The North Macedonian buyer, RKM Makedonija, denied there was any problem with the oil. “It’s untrue. You are [the] same as other journalists. Jealous, mercenaries…. Our oil is perfect,” its owner, Ratko Kapushevski, told OCCRP reporters.

The shipment was transported by a Bosnian company. Petković, from Serbia’s Sector for Market Inspection, said the country is a key facilitator of the trade in substandard fuels in the Western Balkans.

“Nobody controls anything in Bosnia. They are a source of instability in this market and a threat to the health and safety of citizens in the region. Over the last two or three years, much of this so-called fuel oil that we have caught has been coming from or through Bosnian transporters and traders,” he said.

Credit: OCCRP/IRL
A HIFA Oil gas station in Bosnia and Herzegovina.

Bosnia and Herzegovina’s Environment Minister, Djapo, said efforts to pass stricter air quality laws have been hindered by red tape. “The biggest difficulty for me is that our parliament is not efficient,” she said in an interview in October 2020, noting as an example the difficulty of passing a new law on air protection.
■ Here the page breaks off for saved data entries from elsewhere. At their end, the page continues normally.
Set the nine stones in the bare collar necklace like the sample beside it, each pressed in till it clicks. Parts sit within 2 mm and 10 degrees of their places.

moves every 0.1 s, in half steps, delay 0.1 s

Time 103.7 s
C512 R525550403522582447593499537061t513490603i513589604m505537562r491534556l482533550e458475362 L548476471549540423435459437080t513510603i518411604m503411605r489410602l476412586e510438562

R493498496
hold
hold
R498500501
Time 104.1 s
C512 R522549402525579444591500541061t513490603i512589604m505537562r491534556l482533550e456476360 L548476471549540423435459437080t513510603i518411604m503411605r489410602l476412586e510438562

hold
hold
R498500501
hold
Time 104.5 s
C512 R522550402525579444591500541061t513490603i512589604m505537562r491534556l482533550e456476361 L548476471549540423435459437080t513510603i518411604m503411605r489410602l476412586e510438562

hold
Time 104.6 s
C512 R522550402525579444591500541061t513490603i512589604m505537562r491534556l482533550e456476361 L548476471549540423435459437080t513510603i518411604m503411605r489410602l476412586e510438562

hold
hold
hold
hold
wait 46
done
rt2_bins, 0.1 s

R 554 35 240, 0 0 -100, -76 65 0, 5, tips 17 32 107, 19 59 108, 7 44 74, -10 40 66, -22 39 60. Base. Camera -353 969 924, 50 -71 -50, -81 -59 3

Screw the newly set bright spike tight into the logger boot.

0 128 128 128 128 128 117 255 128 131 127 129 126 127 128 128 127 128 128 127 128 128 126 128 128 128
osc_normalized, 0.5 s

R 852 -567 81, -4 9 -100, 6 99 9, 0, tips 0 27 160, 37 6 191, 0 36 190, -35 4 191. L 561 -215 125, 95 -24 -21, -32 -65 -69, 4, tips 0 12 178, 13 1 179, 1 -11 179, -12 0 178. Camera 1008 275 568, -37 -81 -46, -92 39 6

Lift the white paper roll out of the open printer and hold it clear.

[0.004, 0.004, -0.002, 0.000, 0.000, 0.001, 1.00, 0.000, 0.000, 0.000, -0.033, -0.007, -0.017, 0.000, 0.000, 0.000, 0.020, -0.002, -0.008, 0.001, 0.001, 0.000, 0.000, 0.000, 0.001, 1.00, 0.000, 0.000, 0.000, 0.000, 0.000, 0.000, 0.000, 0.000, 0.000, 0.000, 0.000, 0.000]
Government inaction has spurred angry protests in several Western Balkans countries In March, the Energy Community Secretariat launched dispute settlement procedures against North Macedonia and three other West Balkans countries for breaching air pollution limits in 2018 and 2019.

Maria Jolie Veder, a lawyer for fossil fuel infrastructure at the environmental law charity Client Earth, said environmental issues pose a challenge for West Balkans countries that are trying to join the EU.

"While some of these countries are quite advanced in aligning with the [EU] framework on paper, in practise they seem to lack the will to ensure their industries actually meet these new environmental standards," she said.

Vivian Loonela, European Commission spokesperson for the Green Deal, said the body would use “all the possible political, financial and technical means” to closely monitor environmental issues in West Balkans countries and help accession states to align with the bloc’s standards.

Evrotim’s run selling dangerously polluting oil to hospitals may be coming to an end, however. Srezoski said Unipetrol has stopped supplying the residual it has been selling.

Now, his company has resorted to sourcing its “mazut” from an old refinery in Bulgaria.

Nataša Tomić and Nermina Kuloglija contributed reporting.